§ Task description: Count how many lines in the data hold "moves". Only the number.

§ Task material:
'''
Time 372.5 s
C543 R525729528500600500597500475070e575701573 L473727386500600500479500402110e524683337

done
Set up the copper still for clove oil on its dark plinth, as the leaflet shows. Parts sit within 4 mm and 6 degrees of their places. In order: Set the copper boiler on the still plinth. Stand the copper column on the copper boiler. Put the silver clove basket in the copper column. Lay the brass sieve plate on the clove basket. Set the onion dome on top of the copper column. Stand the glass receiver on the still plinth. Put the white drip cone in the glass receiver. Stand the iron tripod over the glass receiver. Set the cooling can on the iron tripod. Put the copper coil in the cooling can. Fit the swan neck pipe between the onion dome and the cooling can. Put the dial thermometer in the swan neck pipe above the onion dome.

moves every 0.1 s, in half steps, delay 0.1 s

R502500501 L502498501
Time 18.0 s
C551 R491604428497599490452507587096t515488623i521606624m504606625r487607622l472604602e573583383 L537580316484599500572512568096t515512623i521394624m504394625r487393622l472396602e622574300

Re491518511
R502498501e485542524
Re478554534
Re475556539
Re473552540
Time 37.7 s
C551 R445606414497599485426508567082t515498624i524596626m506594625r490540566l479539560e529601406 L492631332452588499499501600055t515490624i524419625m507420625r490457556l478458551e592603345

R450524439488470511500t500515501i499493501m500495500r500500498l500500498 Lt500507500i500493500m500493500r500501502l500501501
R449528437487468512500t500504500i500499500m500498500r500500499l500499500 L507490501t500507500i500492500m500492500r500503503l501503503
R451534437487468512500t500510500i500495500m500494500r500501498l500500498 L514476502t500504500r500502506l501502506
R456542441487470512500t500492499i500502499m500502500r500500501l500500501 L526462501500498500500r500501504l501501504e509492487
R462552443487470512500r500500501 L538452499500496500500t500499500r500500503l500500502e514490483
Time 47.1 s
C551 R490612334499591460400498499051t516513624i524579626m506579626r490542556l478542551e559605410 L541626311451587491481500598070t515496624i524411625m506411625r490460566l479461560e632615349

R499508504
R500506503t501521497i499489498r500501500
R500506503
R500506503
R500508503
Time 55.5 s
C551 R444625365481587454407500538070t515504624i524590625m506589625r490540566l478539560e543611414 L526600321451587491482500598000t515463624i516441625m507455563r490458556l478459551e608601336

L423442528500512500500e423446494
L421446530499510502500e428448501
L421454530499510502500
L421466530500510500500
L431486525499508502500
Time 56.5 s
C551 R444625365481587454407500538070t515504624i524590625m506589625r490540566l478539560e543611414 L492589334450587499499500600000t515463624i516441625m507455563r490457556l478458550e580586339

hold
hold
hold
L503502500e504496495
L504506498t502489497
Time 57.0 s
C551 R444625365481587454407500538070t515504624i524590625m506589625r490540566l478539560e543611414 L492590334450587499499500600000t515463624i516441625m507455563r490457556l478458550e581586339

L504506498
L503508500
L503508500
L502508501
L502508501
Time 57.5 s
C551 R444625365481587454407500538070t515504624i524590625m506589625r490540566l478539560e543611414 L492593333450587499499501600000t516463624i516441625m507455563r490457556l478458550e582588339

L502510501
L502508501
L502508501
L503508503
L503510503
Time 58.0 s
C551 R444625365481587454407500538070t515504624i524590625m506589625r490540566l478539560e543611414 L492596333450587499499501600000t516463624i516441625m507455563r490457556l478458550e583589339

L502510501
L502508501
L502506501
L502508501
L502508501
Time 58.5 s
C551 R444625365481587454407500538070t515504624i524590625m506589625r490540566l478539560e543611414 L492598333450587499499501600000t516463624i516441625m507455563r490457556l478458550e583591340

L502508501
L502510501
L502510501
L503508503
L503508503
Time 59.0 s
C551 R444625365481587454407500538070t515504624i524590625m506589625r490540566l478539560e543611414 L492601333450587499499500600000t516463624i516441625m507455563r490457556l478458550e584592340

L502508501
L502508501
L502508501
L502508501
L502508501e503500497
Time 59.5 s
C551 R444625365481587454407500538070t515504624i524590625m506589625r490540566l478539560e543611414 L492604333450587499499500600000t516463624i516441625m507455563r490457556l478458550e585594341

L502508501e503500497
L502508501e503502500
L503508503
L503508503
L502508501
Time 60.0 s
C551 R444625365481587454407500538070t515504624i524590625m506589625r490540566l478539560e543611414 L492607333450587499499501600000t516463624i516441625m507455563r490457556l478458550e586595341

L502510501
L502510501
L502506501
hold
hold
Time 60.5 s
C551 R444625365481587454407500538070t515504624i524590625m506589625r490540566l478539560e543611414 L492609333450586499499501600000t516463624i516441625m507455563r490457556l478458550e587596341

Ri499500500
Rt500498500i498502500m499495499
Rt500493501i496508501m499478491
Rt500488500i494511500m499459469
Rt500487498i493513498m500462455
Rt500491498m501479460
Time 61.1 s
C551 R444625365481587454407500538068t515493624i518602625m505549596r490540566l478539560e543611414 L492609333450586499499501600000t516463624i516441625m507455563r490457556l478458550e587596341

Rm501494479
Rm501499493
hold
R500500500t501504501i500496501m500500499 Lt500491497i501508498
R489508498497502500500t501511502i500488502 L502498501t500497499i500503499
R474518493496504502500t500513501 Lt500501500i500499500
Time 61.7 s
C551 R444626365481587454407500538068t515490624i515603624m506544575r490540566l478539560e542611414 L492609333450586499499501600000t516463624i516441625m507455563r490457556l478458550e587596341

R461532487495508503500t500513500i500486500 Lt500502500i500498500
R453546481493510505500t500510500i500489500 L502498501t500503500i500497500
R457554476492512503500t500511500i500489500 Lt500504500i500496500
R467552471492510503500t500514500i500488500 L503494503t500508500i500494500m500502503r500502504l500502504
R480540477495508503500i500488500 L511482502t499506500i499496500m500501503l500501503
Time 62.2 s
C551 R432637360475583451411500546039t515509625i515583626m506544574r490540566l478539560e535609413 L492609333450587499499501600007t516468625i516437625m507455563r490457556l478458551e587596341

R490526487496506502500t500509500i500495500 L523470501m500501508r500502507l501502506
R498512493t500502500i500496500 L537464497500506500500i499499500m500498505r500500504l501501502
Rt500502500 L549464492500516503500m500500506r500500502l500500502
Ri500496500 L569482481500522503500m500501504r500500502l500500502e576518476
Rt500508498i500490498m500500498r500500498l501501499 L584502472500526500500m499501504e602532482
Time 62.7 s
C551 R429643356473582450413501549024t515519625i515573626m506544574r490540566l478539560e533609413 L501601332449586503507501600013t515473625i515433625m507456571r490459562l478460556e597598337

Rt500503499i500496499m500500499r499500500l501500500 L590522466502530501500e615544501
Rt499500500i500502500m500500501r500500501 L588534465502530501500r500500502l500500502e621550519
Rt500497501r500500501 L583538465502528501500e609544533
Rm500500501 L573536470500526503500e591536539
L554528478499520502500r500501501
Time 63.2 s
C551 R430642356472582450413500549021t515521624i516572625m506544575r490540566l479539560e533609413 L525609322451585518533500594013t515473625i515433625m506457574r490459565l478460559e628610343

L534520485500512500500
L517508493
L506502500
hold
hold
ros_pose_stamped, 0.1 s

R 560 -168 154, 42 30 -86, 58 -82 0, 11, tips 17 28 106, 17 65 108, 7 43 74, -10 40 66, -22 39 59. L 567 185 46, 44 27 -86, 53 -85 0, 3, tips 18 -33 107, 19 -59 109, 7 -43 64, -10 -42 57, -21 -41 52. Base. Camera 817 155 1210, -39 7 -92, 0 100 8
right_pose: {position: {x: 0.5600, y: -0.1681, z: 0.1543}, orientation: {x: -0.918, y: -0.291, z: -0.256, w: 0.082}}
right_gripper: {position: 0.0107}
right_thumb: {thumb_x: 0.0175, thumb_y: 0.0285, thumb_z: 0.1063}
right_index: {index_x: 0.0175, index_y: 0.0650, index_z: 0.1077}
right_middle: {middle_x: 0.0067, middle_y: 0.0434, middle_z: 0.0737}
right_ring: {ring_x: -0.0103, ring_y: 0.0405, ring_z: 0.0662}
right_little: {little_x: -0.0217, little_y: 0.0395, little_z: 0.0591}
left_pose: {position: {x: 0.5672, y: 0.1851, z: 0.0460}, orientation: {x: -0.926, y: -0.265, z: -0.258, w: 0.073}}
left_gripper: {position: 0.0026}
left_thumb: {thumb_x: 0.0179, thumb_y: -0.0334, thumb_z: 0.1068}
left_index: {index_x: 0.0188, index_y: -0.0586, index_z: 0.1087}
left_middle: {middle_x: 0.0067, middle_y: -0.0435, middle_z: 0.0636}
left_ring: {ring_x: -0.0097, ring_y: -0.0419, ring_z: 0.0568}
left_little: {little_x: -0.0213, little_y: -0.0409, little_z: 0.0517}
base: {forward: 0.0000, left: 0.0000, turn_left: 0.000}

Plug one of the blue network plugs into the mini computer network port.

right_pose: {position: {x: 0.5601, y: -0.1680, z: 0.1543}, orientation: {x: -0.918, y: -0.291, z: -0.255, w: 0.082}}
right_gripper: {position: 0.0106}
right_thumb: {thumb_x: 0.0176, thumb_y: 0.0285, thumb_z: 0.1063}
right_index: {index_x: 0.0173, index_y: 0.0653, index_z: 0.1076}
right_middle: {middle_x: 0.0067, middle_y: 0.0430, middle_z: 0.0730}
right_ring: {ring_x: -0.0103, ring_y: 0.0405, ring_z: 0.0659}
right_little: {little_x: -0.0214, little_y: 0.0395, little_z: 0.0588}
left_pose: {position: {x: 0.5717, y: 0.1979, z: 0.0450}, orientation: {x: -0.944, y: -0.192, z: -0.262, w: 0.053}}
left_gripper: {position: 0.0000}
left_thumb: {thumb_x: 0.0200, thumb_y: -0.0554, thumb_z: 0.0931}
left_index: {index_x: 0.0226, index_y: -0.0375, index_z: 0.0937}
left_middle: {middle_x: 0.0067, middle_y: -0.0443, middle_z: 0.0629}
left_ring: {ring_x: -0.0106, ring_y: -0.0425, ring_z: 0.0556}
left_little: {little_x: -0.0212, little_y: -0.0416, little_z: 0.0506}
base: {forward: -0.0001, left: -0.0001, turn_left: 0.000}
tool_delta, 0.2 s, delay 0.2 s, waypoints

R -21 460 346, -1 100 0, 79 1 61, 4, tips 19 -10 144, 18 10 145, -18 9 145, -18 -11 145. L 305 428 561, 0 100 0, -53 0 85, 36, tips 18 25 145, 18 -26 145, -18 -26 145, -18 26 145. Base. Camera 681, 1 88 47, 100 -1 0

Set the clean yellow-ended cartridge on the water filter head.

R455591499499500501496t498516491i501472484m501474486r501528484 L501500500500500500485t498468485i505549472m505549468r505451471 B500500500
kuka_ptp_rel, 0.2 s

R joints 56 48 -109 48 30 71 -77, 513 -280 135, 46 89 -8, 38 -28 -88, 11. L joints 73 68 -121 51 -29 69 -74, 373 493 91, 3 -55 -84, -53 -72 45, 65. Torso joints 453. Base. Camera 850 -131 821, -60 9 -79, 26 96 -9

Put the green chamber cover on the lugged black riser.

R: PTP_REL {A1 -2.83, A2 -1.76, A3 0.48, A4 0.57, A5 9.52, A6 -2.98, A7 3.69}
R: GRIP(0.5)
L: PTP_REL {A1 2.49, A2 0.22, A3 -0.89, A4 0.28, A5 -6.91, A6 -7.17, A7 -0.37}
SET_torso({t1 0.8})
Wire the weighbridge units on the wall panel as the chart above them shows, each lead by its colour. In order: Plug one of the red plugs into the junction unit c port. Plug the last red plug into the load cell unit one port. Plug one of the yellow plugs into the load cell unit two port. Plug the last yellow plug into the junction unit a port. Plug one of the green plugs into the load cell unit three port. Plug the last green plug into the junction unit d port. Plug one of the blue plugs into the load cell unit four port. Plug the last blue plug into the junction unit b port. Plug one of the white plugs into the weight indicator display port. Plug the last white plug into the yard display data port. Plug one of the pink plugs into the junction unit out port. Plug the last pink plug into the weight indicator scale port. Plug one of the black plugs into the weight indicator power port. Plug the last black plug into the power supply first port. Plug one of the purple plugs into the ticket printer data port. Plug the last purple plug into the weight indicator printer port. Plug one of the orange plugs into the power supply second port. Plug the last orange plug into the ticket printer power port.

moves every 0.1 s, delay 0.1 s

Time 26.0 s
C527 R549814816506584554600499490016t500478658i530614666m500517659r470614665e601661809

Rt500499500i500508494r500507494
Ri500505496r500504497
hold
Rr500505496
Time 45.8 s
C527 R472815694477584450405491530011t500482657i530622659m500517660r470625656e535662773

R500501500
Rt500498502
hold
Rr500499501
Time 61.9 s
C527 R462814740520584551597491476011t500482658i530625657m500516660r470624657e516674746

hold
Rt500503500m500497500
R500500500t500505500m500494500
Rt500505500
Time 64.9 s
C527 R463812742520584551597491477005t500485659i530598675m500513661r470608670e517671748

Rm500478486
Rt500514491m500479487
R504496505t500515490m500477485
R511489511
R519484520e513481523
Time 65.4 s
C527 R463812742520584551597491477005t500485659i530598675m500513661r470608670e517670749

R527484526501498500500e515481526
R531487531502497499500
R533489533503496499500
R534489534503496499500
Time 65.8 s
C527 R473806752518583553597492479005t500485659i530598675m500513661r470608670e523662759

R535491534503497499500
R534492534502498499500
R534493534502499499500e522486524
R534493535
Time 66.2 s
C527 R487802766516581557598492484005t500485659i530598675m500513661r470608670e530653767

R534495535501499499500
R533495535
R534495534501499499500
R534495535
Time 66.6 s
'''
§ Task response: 2